Do not buy from pet stores. Do not buy online. Do not buy out of the back of a truck in a parking lot. When you do, you not only leave a perfectly good animal behind in a shelter, you also actively encourage that irresponsible owner to continue breeding their animal for profit.
#3: Donate. Shelters need your support now more than ever. Our costs are rising, too – not just because of inflation, but because our populations continue to climb. If you can set up an automatic donation, even for a small amount each month or quarter, that stability can mean the world to a shelter on a tight budget. We are an independent 501c3 non-profit. We receive no government funding at any level, which means we rely 100% on those donations, big and small, to continue to function. So when we say that every dollar makes a difference, we absolutely mean it.

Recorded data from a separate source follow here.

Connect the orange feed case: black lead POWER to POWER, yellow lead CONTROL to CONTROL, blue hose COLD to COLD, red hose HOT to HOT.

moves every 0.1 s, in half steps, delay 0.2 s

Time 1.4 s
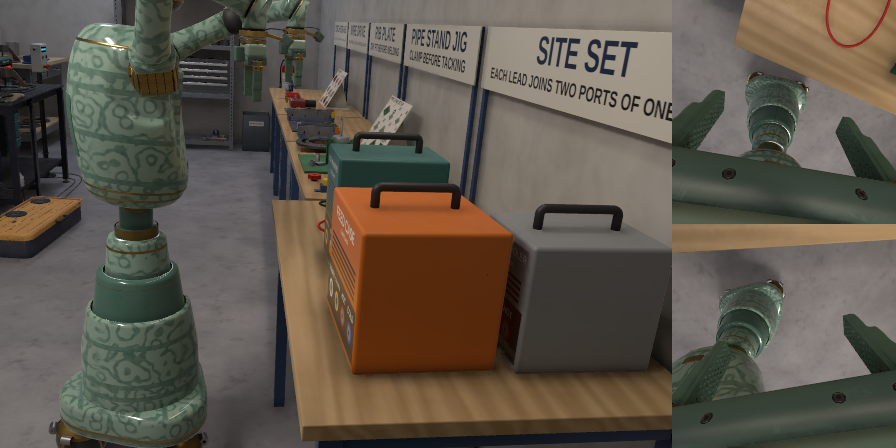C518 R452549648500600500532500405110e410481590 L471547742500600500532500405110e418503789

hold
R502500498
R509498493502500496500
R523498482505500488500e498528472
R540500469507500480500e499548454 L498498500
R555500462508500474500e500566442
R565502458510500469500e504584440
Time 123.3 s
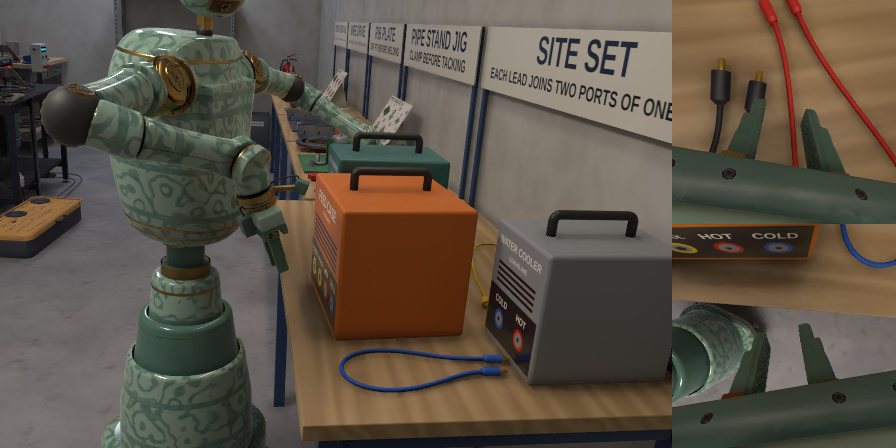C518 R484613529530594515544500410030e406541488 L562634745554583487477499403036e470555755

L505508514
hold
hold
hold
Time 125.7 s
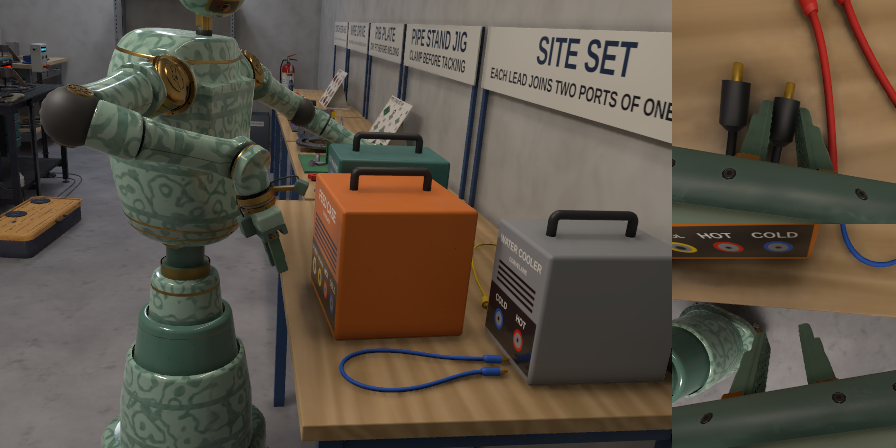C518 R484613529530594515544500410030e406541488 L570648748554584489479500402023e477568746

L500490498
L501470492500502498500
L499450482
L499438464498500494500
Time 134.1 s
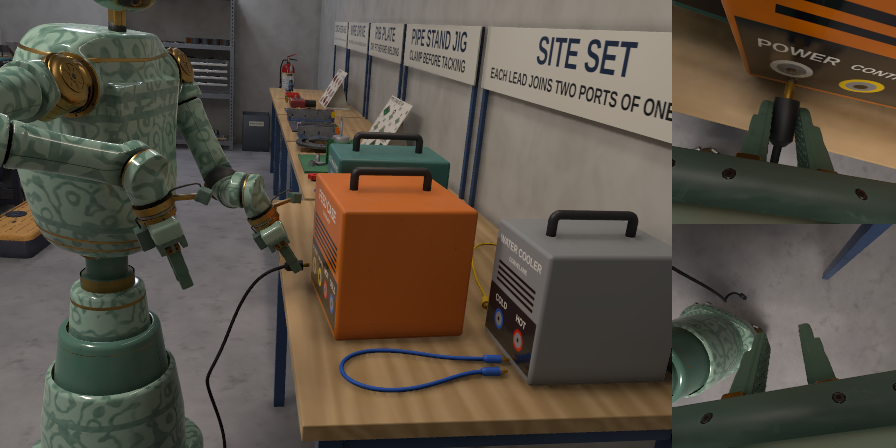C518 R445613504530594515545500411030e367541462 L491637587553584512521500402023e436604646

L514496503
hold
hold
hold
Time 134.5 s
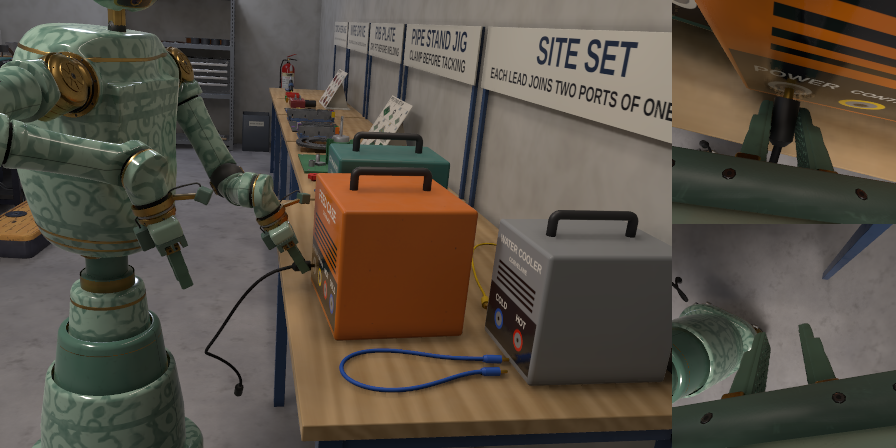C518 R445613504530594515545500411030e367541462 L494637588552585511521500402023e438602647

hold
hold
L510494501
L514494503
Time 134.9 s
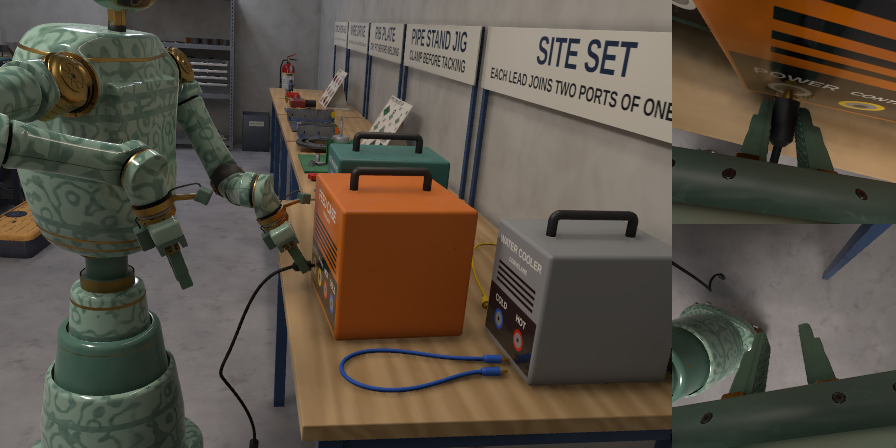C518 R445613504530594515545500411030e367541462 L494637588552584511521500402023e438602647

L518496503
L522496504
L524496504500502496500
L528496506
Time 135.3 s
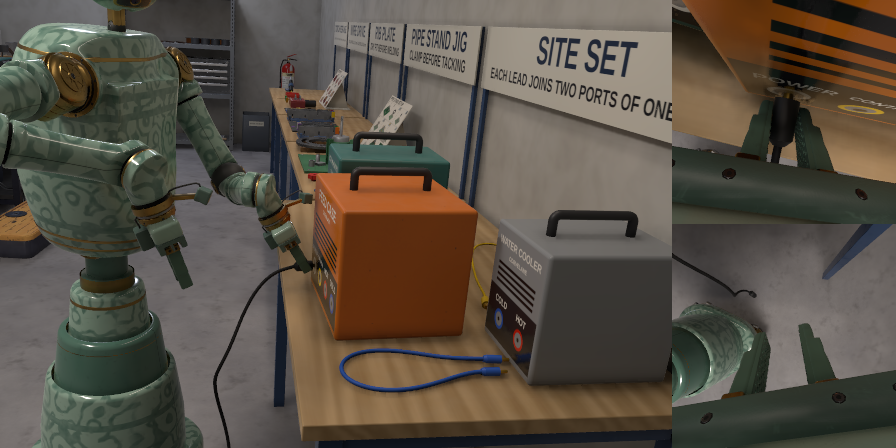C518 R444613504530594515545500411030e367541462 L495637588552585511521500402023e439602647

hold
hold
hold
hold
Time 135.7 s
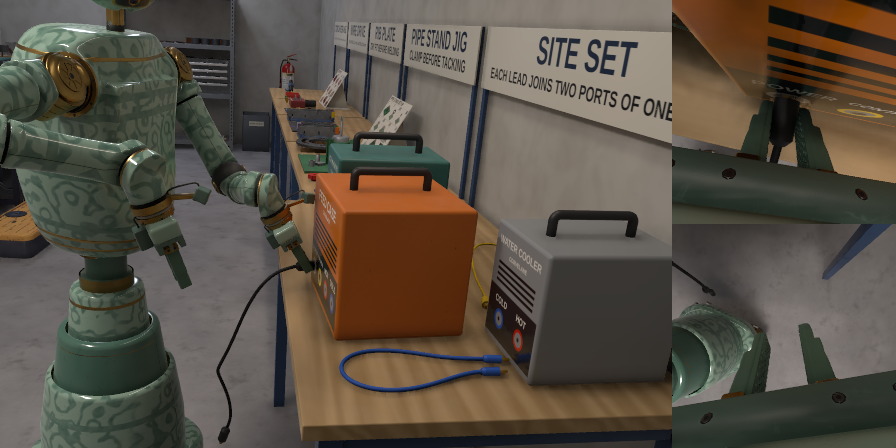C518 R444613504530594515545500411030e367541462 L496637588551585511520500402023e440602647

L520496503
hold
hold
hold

And although monetary donations are critical, supporting a shelter doesn’t have to be expensive. $2 for a bottle of hand sanitizer or bleach. $1 for a bag of treats on sale. Even a toy your pet has lost interest in, or a collar they’ve grown out of. Almost all shelters keep a wish list of items they need, and in many cases used is just fine. You can see our wish list here.
#4: Speak out. So few people are even aware that shelters are struggling. Almost no one understands how bad it is right now. Encourage your friends and family to get their pets fixed. Discourage them from buying from irresponsible breeders. Remind them how many pets are becoming homeless, and that so few are adopting. And please, speak up for shelters and shelter workers. There is not a person in the world who does this work because it’s easy. We’re not out here getting rich. We’re here because we care deeply for every last one of these animals; and for the shelters pushed past the point of euthanizing for space, every heartbreaking decision leaves a deep scar.